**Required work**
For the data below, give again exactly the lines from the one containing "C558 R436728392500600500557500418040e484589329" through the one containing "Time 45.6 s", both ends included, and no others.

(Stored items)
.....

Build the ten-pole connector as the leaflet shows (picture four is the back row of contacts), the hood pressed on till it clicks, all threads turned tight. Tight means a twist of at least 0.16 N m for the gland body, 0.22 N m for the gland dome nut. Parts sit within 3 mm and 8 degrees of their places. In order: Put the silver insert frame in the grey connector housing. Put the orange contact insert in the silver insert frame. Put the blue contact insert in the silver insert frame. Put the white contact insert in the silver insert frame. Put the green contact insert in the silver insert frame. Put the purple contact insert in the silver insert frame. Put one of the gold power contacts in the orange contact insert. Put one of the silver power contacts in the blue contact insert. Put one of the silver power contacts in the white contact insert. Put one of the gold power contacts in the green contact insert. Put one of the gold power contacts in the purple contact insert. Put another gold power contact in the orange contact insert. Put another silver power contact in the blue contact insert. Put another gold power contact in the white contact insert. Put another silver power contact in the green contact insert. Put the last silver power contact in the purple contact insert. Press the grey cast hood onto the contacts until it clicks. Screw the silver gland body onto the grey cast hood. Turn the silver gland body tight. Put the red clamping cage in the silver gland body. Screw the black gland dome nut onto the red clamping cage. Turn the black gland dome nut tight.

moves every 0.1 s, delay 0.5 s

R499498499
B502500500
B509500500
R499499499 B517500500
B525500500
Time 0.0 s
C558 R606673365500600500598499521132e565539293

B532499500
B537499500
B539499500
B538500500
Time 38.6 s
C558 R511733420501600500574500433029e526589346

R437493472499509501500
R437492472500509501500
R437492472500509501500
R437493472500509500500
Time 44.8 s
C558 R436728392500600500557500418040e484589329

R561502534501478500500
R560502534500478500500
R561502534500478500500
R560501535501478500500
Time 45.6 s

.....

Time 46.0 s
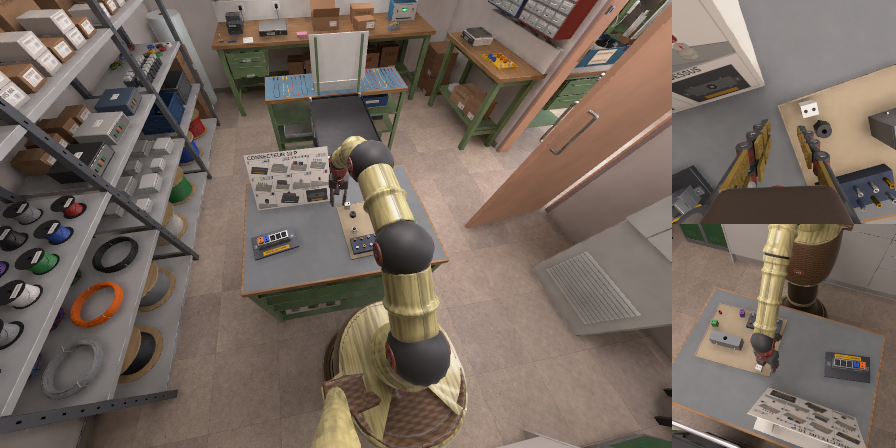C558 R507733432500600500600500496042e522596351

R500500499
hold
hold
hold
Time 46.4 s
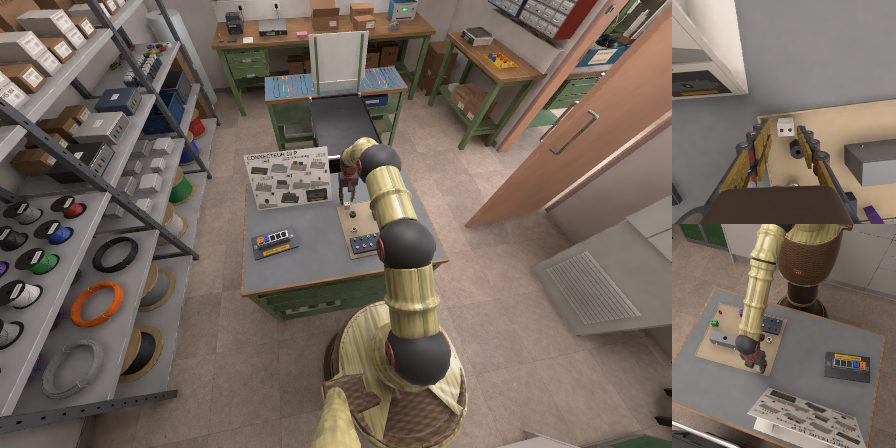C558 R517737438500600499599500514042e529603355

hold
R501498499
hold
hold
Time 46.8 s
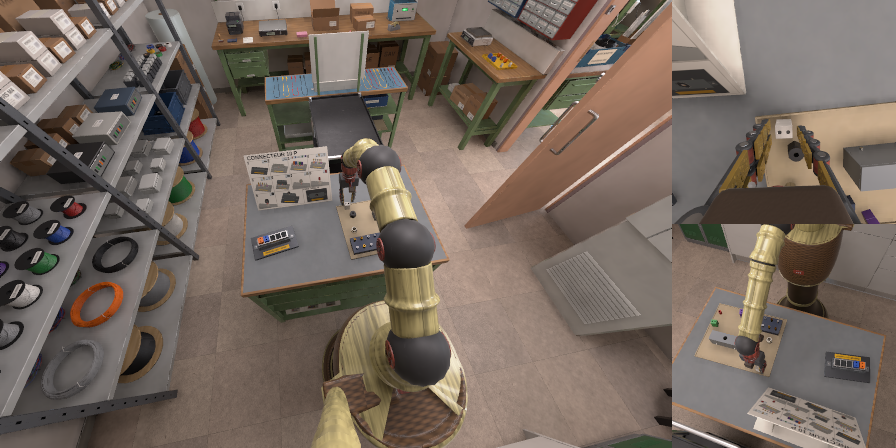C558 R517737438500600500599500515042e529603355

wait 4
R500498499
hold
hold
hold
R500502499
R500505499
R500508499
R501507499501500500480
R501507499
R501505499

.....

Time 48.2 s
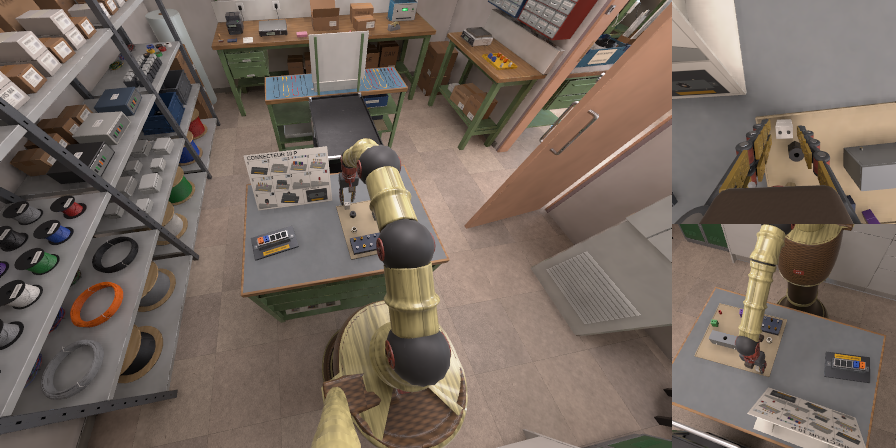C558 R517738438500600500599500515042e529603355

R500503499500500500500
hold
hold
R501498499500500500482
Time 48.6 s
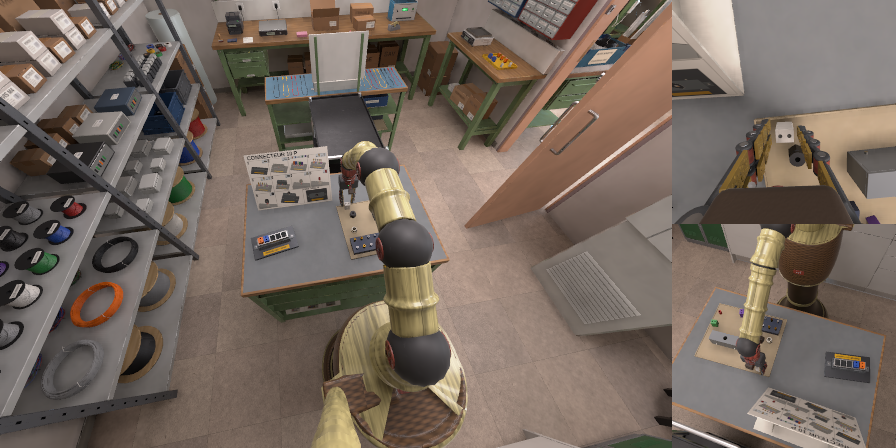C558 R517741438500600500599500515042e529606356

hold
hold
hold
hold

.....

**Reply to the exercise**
C558 R436728392500600500557500418040e484589329

R561502534501478500500
R560502534500478500500
R561502534500478500500
R560501535501478500500
Time 45.6 s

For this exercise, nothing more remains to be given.